HTTP Brute Force Mitigation Playbook: Bot Profile for Brute Force Mitigations - Chapter 5
Bots traffic can be challenging to handle in general and bots that do brute force or credentials staffing In specific requires powerful bot detection. Advance WAF bot profile released in version 14.1. is a powerful bot manager for protecting your web application
As of version 14.1 Bot profile is a dedicated service that works in parallel to the ASM policy and to the Dos profile.
This article describes the configuration options of the bot profile in the Advance WAF version 14.1 and above when dealing with brute force or credential stuffing attacks.
When to use it:
General use and visibility :
Bot profile is a powerful on premises bot manager that allows control over the type of traffic accessing the web application. By classifying the bots traffic to known good or known bad it is easier to manage the bot traffic.
Bot profile can be used before or during automated attack.

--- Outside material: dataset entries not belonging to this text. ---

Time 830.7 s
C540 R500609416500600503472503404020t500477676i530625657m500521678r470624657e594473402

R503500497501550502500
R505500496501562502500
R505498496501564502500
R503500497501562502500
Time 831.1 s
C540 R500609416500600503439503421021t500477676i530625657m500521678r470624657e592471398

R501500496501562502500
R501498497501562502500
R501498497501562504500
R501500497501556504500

The optimize approach is to set the bot profile in transparent mode (no traffic will be blocked) and understand the traffic arriving at the application. Only then make educated decisions on traffic SAP (site access policy)
The trusted bot allows search engines and monitoring tools to continue working as expected and the reporting provides valuable information on the traffic
For brute force attacks bot profile can detect and prevent the automation of the attack agent by anomalies, user agent and other detection technique.

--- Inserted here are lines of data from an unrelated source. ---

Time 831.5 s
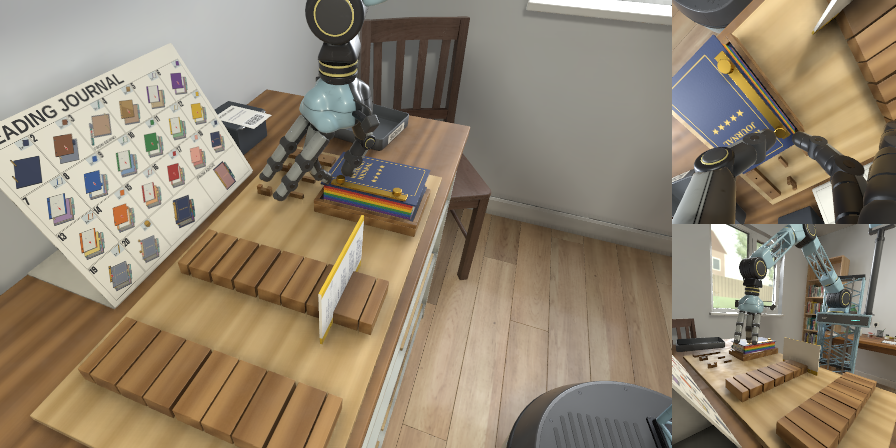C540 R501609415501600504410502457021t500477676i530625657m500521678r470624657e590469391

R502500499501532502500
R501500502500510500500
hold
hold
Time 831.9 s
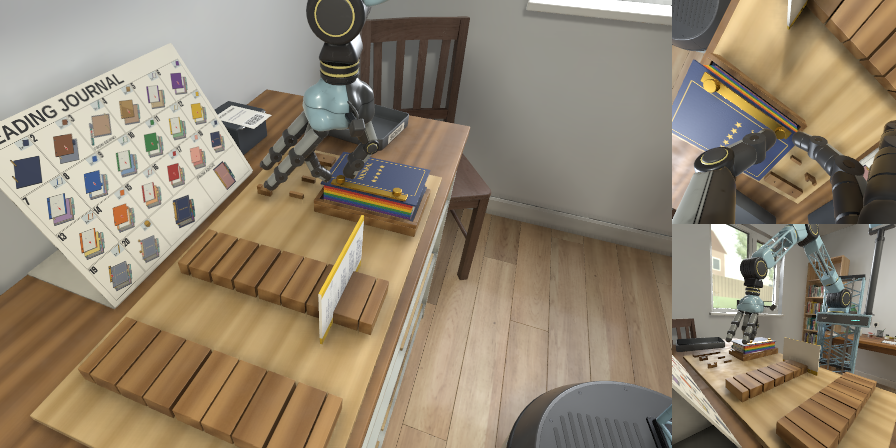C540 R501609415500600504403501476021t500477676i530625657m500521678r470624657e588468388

Bot profile and logging profile
The new bot profile should be assign to the relevant virtual server. Under: Local Traffic -> Virtual Servers : Virtual Server List -> virtual_server_name -> Bot Defense Profile -> from the defaults options choose “bot-defense”
The bot defense should also be assigned with log profile. Choose the local-bot-defense from the available and move it to the selected. While the default logging profile is good enough you can create a new logging profile for bot defense under Security -> Event Logs -> Logging Profiles -> create -> choose
Bot profile uses a revers DNS lookup check to identify known good search engines. Therefor a DNS server and a DNS resolver must be configured on the BIGIP.

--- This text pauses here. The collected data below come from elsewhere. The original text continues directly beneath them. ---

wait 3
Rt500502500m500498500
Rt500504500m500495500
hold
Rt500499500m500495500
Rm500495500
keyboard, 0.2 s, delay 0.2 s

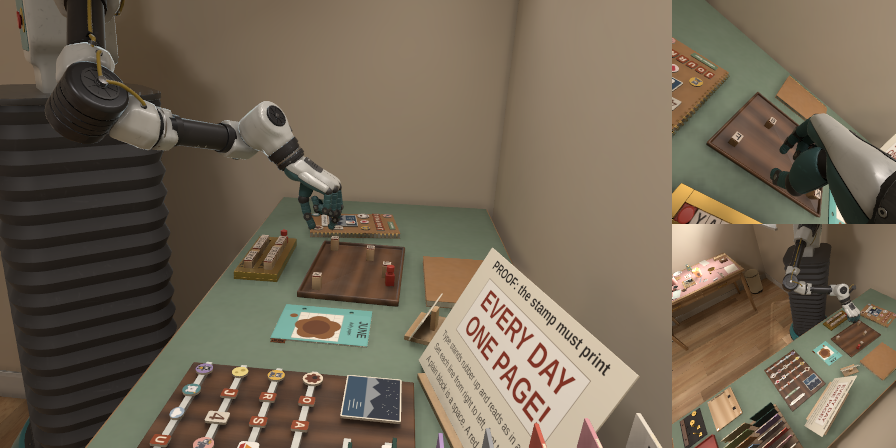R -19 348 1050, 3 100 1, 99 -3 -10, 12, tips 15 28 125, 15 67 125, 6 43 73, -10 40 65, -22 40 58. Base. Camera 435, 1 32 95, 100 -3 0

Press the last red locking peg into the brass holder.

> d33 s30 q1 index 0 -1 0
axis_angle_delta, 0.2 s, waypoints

DNS server is under System -> Configuration -> Device -> DNS
DNS resolver is under Network -> DNS Resolver -> DNS Resolver List
Caution : using bot profile to mitigate attacks and NOT configuring the DNS resolver may affect analytics data or monitoring crawlers such as google analytics etc .
Bot profile concept
Bot profile is the unification of several mechanism into one that is now called bot profile.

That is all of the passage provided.